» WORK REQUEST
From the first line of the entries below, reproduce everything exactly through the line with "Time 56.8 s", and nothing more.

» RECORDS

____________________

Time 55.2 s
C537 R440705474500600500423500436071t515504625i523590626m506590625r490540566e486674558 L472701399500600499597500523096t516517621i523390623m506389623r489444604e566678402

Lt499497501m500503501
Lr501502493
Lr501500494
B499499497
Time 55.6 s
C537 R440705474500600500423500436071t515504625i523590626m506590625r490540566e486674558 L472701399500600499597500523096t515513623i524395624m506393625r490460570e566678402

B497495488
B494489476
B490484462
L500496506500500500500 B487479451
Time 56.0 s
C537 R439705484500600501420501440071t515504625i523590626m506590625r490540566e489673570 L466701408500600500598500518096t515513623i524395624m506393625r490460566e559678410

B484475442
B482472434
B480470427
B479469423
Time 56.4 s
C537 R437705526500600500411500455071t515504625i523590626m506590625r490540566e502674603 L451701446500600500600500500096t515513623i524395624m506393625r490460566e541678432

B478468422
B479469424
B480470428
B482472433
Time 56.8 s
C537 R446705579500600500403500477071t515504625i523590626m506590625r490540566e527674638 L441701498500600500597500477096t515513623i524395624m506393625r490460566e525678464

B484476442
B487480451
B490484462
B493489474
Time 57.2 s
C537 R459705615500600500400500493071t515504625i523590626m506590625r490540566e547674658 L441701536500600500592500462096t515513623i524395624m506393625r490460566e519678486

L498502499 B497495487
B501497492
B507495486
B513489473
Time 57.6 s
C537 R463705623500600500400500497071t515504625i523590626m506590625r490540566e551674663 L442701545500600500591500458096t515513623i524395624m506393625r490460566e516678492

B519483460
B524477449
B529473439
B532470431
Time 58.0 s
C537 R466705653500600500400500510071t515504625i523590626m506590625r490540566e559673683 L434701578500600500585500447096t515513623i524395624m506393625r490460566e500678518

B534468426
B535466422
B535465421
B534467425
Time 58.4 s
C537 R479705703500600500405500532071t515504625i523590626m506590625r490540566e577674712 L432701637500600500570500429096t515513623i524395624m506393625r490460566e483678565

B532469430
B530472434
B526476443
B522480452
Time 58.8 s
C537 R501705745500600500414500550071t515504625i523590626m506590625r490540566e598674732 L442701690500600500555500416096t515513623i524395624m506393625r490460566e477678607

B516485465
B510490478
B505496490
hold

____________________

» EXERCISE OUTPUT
Time 55.2 s
C537 R440705474500600500423500436071t515504625i523590626m506590625r490540566e486674558 L472701399500600499597500523096t516517621i523390623m506389623r489444604e566678402

Lt499497501m500503501
Lr501502493
Lr501500494
B499499497
Time 55.6 s
C537 R440705474500600500423500436071t515504625i523590626m506590625r490540566e486674558 L472701399500600499597500523096t515513623i524395624m506393625r490460570e566678402

B497495488
B494489476
B490484462
L500496506500500500500 B487479451
Time 56.0 s
C537 R439705484500600501420501440071t515504625i523590626m506590625r490540566e489673570 L466701408500600500598500518096t515513623i524395624m506393625r490460566e559678410

B484475442
B482472434
B480470427
B479469423
Time 56.4 s
C537 R437705526500600500411500455071t515504625i523590626m506590625r490540566e502674603 L451701446500600500600500500096t515513623i524395624m506393625r490460566e541678432

B478468422
B479469424
B480470428
B482472433
Time 56.8 s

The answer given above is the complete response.